De l’ombre à la lumière
Co-fondateur de Tabou combo avec Albert Chancy, ce groupe qui a conduit le compas sur les cinq continents, Nau avait le feu sacré. Son génie musical a imprégné l’ensemble depuis le début de l’aventure en 1966, à Pétion-Ville. Puisque les talents appellent les talents, très vite Nau et Chancy allaient voir se regrouper autour d’eux des musiciens à la fleur de l’âge. Certains n’avaient même pas encore vingt ans : Michelot Benjamin, Bob Sampeur, Raynold Duverglas, Jean Bernard Dorga, Claude Jean, Aliscar William.
Puisqu’ils étaient des inconnus, la bande à Nau et Chancy poussa leur humilité à appeler leur mini-jazz « Los Incognitos ». Lorsqu’en 1967 ces illustres inconnus remportèrent le concours de musique de radio Haïti, ils adoptèrent une autre posture et rebaptisèrent le groupe Tabou combo. Depuis, ils s’envolent sur les ailes du succès.

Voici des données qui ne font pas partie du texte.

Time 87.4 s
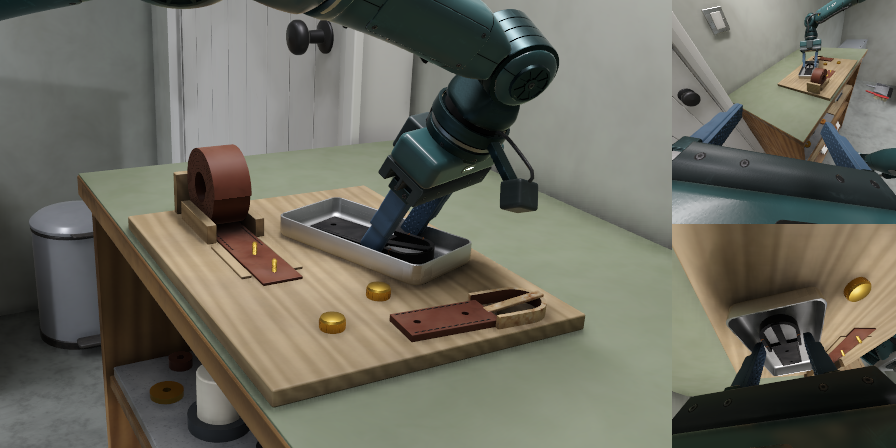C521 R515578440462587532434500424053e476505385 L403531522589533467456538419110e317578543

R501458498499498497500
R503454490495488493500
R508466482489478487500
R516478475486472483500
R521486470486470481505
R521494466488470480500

Tout succès grise et fait perdre la tête. Avec Herman Nau s’établit la discipline. On ne boit pas dans le groupe du Tabou combo Superstar avant et durant la prestation sur scène. Nau a dirigé le groupe comme un père de famille. Une telle attitude a parfois agacé la susceptibilité des uns et des autres. Ce n’est pas les enfants du sérail du Tabou : Yvon André (Kapi), Jean-Claude Jean, Yves Joseph (Fanfan Ti Bòt), Roger M. Eugène (Shoubou) qui sont là depuis les années 60 qui diront le contraire. Tabou a traversé le temps grâce à la discipline du groupe. Grâce au leadership des anciens, l’ensemble n’a pas volé en éclats. Même après une pause en 1970, le rêve brûlait encore dans l’âme d’Herman Nau. En effet, il a reformaté l’ensemble avec Jean-Claude Jean, Raymond Kapi et a fait appel au charismatique Dadou Pasquet.

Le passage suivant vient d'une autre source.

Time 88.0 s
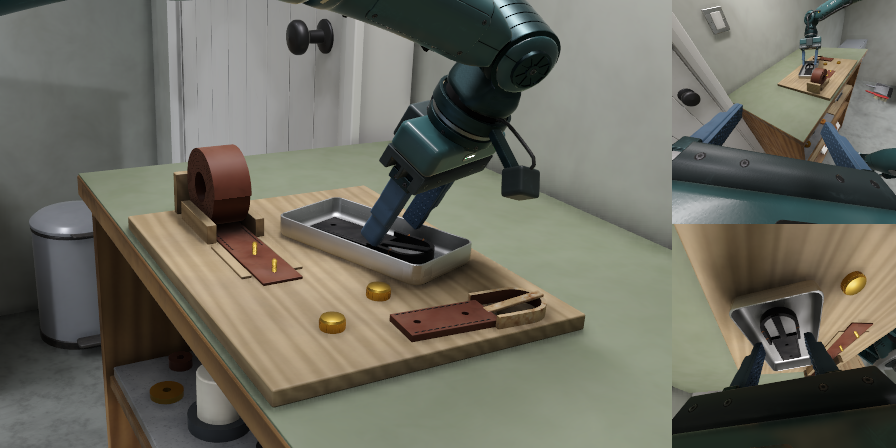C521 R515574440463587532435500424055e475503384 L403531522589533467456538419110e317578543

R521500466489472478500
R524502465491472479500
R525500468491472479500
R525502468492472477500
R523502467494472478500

On signalera au passage que Dadou a abandonné la bande à Nau pour créer le Magnum Band, la seule différence. Le trajet de Tabou Combo Superstar n’a pas été un long fleuve tranquille. Toutefois, le résultat est là.
Tabou, dans son patrimoine, regorge d’albums qui ont mis le feu aux poudres : Haïti/Yapatia (1969), Respect (1973), 8th Sacrement (1974), The Masters (1975), Indestructible (1976), L’an 10 (1977), The music machin (1978), Voye monte (1979), Bese Ba (1980), Et alors (1981), Boléro Jouk Li Jou (1981), Min Sirop (1983), Allo Allo (1984), Incident (1986), Kite M Fè Zafè M (1987), Aux Antilles (1988), Zap Zap (1991), Go Tabou (1992), Rasanble (1994), Référence 1996, Sans Limites (2000), Préjugé (2001), Taboulogie (2005), Konpa To The World (2010).
Nau, le légendaire batteur du Tabou a fait du chemin dans la vie. En 2000, sous l’administration Aristide-Neptune, il fut ministre de la Jeunesse, des Sports et de l’Éducation civique. Tout a commencé aux Cayes, en passant par Pétion-Ville où il a trouvé un foyer de talents. C’est dans cette ville qu’il s’est épris de la batterie, instrument qu’il a manié avec brio à côté de la trompette.
Les fans de l’ambassadeur du compas se souviendront toujours de la boule à zéro d’Herman Nau. De la sueur ruissèle sur tout son corps. Il est en nage. Une grosse serviette est disposée pour l’éponger. La signature musicale de Nau est audible sur une batterie outillée de plusieurs attirails. Nau fait parler l’instrument à percussion. Il le fait chanter. Ça roule, tinte et explose en timbres métalliques. À l’aide de baguettes et de pédales, il impulse à l’instrument sa couleur intérieure, son rythme, sa sonorité qui emplit Tabou de plaisirs sacrés. «Oui. sa se Tabou». Non, on ne t’oubliera jamais Herman Nau.